Reid Patterson

Personal information
- Full name: Logan Reid Patterson
- National team: United States
- Born: July 2, 1932 Pineville, Kentucky
- Died: January 15, 2014 (aged 81) Knoxville, Tennessee
- Height: 6 ft 4 in (1.93 m)
- Weight: 170 lb (77 kg)

Sport
- Sport: Swimming
- Strokes: Freestyle
- College team: University of Georgia

Medal record
Representing Georgia
NCAA
| Gold medal – first place | 1953 Columbus | 100 yard freestyle |

= Reid Patterson =

American swimmer (1932–2014)

Logan Reid Patterson (July 2, 1932 – January 15, 2014) was an American competition swimmer who represented the United States at the 1956 Summer Olympics.

Patterson was born in Pineville, Kentucky. He attended the University of Georgia, where he swam for the Georgia Bulldogs swimming and diving team in National Collegiate Athletic Association (NCAA) competition from 1951 to 1954. He was a member of the Sigma Chi fraternity. He won the NCAA national championship in the 100-yard freestyle in 1953, setting the American record during the meet. Patterson won eight Southeastern Conference (SEC) titles during his tenure at Georgia. He set six SEC records while in Athens: the 50-, 100-, and 220-yard freestyles, the 100- and 200-yard backstrokes, and the 150-yard individual medley.
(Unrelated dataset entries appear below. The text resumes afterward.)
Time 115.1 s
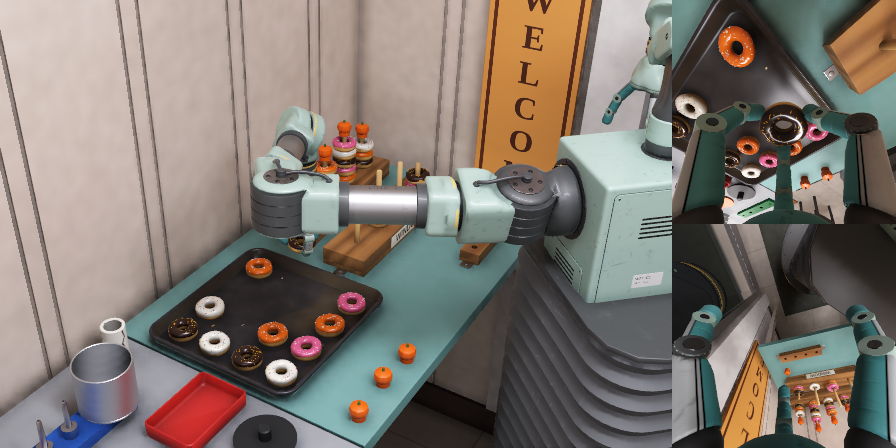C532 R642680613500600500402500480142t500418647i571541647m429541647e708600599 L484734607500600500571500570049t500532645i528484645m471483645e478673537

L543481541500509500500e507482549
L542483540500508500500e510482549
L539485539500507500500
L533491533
Patterson finished fourth in the event final of the 100-meter freestyle at the 1956 Summer Olympics in Melbourne, Australia. He briefly held the Olympic record in the event after his first heat. He later held the world records in the 50-meter freestyle and the 200-meter freestyle relay. He held the American record in the 400-meter freestyle and the 400-meter medley relay.

He was inducted into the Georgia Sports Hall of Fame in 1984, and the University of Georgia Circle of Honor in 1997.

In 1955, Patterson saw a photo of Anna Lee Robinson and became determined to marry her. They were married for more than 56 years and had four daughters. After his swimming career, he went on to become a geologist and a financial advisor. At the age of 81, he died on January 15, 2014.